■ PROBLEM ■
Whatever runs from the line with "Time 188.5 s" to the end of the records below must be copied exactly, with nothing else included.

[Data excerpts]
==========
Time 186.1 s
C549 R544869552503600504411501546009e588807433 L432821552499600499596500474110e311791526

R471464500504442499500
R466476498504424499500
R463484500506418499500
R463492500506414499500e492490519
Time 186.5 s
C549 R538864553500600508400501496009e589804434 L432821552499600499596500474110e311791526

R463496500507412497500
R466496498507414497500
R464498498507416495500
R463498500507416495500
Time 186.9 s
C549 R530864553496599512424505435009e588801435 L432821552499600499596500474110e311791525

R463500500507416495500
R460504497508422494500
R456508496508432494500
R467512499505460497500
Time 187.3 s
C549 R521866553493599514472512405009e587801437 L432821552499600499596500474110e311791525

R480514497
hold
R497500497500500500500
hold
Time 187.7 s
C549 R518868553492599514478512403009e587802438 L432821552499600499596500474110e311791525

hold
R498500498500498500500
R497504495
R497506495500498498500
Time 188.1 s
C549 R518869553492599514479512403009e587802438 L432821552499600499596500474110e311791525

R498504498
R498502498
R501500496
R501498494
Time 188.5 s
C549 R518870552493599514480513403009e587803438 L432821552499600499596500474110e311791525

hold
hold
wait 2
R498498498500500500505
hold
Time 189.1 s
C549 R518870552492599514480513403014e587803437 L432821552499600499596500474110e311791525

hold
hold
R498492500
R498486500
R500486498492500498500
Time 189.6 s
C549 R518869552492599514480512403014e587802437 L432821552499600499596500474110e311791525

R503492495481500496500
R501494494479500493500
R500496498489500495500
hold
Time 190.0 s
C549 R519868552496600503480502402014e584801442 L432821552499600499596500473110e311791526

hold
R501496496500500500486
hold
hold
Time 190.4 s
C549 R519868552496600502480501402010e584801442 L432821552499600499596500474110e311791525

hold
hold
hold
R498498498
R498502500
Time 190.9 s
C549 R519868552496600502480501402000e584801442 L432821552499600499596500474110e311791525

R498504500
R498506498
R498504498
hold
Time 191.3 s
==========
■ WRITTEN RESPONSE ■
Time 188.5 s
C549 R518870552493599514480513403009e587803438 L432821552499600499596500474110e311791525

hold
hold
wait 2
R498498498500500500505
hold
Time 189.1 s
C549 R518870552492599514480513403014e587803437 L432821552499600499596500474110e311791525

hold
hold
R498492500
R498486500
R500486498492500498500
Time 189.6 s
C549 R518869552492599514480512403014e587802437 L432821552499600499596500474110e311791525

R503492495481500496500
R501494494479500493500
R500496498489500495500
hold
Time 190.0 s
C549 R519868552496600503480502402014e584801442 L432821552499600499596500473110e311791526

hold
R501496496500500500486
hold
hold
Time 190.4 s
C549 R519868552496600502480501402010e584801442 L432821552499600499596500474110e311791525

hold
hold
hold
R498498498
R498502500
Time 190.9 s
C549 R519868552496600502480501402000e584801442 L432821552499600499596500474110e311791525

R498504500
R498506498
R498504498
hold
Time 191.3 s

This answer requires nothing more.